Rahel sah kurz zur Seite zu Benno. Sie wusste einfach nicht, was er für ein Problem mit ihrem Tanzen hatte. Anscheinend nervte es ihn, dass sie nicht immer Zeit hatte oder ihn schien zu stören, dass sie unbedingt nach London zu UCoP wollte.

Doch sie ließ sich jetzt durch ihn nicht die Laune verderben und grinste weiter. „Also wenn ich das Casting geschafft habe, kommt ein zweites und dann geht es nach London zum Casting", erklärte sie.

„Und dann wirst du genommen, kommst zu Alpha, also gleich ins beste Team, und tanzt mit Henry!" Chantal klatschte begeistert in die Hände.

Alle Mädels begannen sofort zu kichern und seufzen, Rahel auch.

„Also ich versteh ja nicht, was alle an dem Typ so toll finden. Ist der nicht schon echt alt?" Max runzelte die Stirn.

„Er ist Anfang 20, im perfekten Alter und nicht mehr so ein Milchbubi wie ihr!", meinte Chloe zickig und schwärmte dann vor sich hin, auch wenn Max neben ihr saß.

„Außerdem sieht keiner so toll aus wie er!", fügte Chantal hinzu.

„Und er hat keine Freundin, keine Tanzpartnerin, kann verdammt gut tanzen, singt himmlisch, ist höllisch reich ...", machte Mandy weiter und hatte recht. Henry, der der Superstar UCoPs war, war all das, von dem sie alle vier träumten, und Rahel war nicht die Einzige, die ein Poster von ihm im Zimmer hängen hatte.

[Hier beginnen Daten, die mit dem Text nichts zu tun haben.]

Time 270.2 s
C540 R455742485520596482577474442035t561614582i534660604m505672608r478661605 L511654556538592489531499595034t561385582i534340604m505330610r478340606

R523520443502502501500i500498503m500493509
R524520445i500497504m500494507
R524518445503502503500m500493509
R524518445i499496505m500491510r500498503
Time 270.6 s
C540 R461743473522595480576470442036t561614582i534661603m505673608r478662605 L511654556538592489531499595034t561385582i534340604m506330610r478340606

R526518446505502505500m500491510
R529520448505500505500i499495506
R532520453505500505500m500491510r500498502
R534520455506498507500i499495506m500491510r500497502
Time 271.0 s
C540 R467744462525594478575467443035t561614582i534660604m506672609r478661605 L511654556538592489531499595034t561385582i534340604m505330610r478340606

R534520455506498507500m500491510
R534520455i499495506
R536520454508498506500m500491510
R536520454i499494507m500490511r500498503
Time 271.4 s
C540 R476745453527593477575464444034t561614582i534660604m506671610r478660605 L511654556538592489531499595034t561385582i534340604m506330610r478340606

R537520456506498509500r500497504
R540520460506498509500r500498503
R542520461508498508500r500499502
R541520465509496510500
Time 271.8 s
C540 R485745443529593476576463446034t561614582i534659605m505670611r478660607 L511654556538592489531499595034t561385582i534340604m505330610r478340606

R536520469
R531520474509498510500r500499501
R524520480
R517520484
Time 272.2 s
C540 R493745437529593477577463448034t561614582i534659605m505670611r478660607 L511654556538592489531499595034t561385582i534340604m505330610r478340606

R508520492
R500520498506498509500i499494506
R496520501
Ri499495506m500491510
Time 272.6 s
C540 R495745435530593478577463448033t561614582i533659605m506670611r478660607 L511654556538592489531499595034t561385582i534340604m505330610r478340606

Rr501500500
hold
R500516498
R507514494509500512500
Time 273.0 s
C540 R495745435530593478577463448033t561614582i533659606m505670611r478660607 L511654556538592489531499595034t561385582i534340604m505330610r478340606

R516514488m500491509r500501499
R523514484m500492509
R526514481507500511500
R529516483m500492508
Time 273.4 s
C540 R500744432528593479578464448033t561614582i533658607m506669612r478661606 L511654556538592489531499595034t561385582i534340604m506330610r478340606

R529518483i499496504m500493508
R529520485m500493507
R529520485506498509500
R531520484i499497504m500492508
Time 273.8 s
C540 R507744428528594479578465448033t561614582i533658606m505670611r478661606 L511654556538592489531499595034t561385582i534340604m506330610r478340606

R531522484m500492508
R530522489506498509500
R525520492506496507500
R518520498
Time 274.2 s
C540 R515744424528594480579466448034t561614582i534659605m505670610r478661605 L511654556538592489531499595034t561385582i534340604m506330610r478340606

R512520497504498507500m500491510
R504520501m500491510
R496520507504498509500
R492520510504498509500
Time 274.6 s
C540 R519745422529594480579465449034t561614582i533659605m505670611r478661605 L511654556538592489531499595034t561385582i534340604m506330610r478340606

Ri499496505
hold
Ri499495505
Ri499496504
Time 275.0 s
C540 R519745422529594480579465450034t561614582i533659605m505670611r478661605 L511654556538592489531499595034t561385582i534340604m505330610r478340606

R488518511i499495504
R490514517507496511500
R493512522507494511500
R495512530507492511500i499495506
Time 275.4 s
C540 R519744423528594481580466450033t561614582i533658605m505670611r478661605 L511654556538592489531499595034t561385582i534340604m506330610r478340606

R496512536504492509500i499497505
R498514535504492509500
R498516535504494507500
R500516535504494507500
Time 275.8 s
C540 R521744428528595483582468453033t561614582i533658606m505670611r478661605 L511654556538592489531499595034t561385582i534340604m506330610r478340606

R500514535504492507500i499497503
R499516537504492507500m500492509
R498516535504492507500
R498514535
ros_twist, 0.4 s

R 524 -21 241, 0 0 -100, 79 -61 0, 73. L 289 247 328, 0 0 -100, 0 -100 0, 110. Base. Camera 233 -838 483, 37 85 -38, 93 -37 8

„Boah, wir haben es verstanden." Benno würgte. Er fand das Poster grausig und tolerierte es nur, weil Rahel ihm mit einem langsamen und schmerzhaften Tod gedroht hatte, wenn er es auch nur anrührte.

„Aber er ist wirklich Hammer, das musst selbst du zugeben", murmelte Klemenz plötzlich und Benno stöhnte.

Rahel kicherte noch mehr, selbst die Jungs erkannten, dass Henry außerhalb ihrer Konkurrenz war und damit hatten sie vollkommen recht.